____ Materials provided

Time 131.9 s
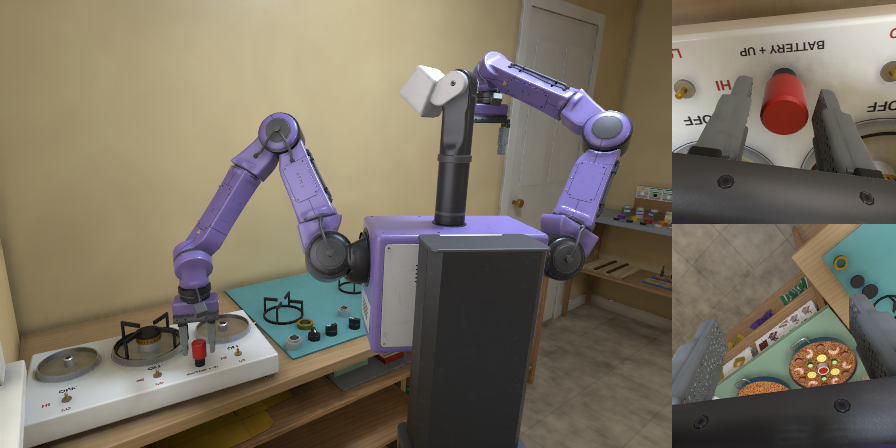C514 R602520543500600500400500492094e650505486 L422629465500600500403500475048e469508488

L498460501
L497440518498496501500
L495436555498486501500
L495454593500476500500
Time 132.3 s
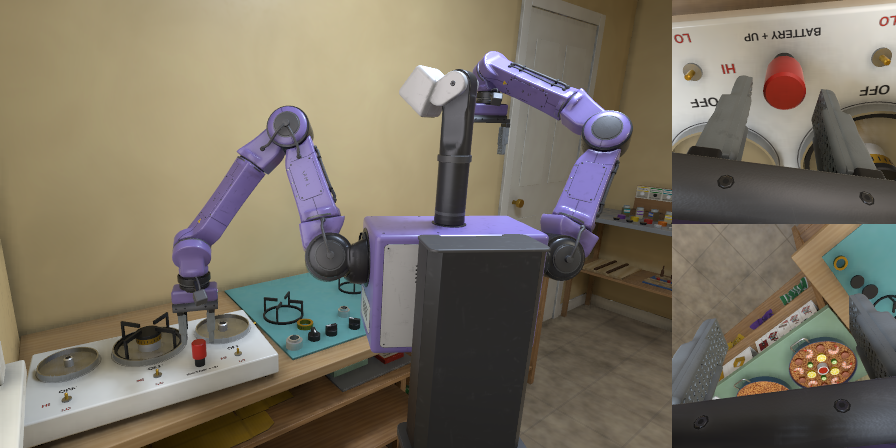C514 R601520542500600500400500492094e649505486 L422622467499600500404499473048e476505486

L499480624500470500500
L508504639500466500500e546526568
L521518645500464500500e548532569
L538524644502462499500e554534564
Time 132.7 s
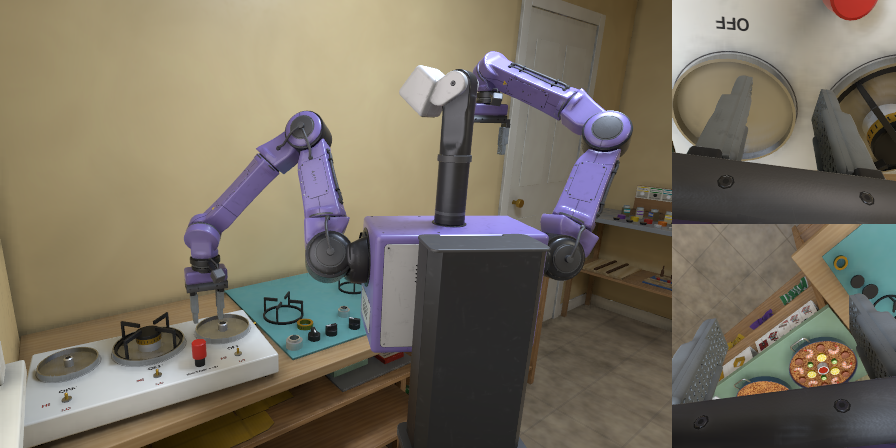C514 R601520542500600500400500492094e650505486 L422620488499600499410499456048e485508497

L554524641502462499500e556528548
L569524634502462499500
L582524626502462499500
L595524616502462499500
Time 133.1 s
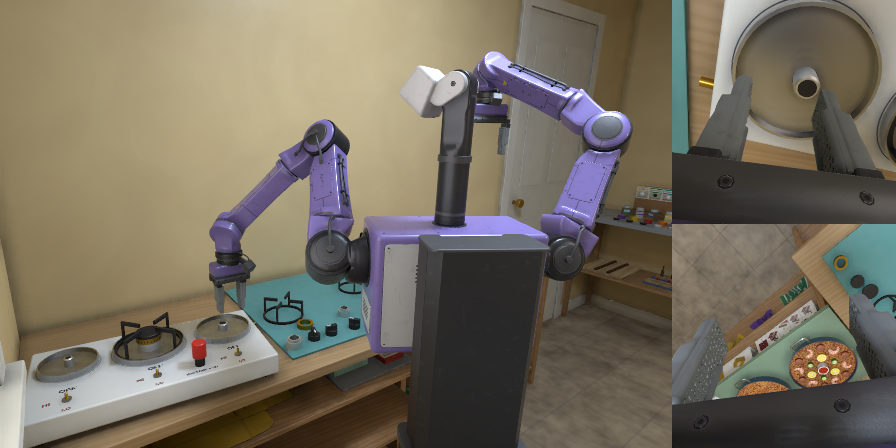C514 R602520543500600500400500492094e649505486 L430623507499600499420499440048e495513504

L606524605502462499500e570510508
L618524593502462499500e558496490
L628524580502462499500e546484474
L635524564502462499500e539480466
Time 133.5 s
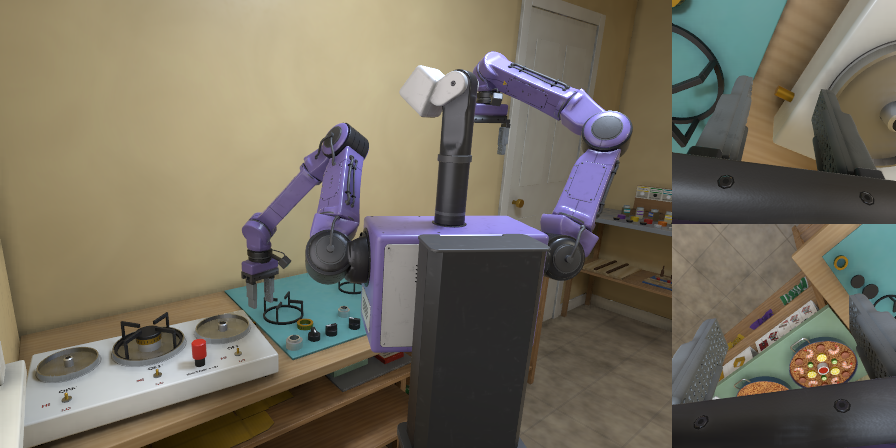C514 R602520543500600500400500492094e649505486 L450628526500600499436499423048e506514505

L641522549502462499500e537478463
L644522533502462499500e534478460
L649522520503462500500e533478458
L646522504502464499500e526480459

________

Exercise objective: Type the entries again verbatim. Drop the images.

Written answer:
Time 131.9 s
C514 R602520543500600500400500492094e650505486 L422629465500600500403500475048e469508488

L498460501
L497440518498496501500
L495436555498486501500
L495454593500476500500
Time 132.3 s
C514 R601520542500600500400500492094e649505486 L422622467499600500404499473048e476505486

L499480624500470500500
L508504639500466500500e546526568
L521518645500464500500e548532569
L538524644502462499500e554534564
Time 132.7 s
C514 R601520542500600500400500492094e650505486 L422620488499600499410499456048e485508497

L554524641502462499500e556528548
L569524634502462499500
L582524626502462499500
L595524616502462499500
Time 133.1 s
C514 R602520543500600500400500492094e649505486 L430623507499600499420499440048e495513504

L606524605502462499500e570510508
L618524593502462499500e558496490
L628524580502462499500e546484474
L635524564502462499500e539480466
Time 133.5 s
C514 R602520543500600500400500492094e649505486 L450628526500600499436499423048e506514505

L641522549502462499500e537478463
L644522533502462499500e534478460
L649522520503462500500e533478458
L646522504502464499500e526480459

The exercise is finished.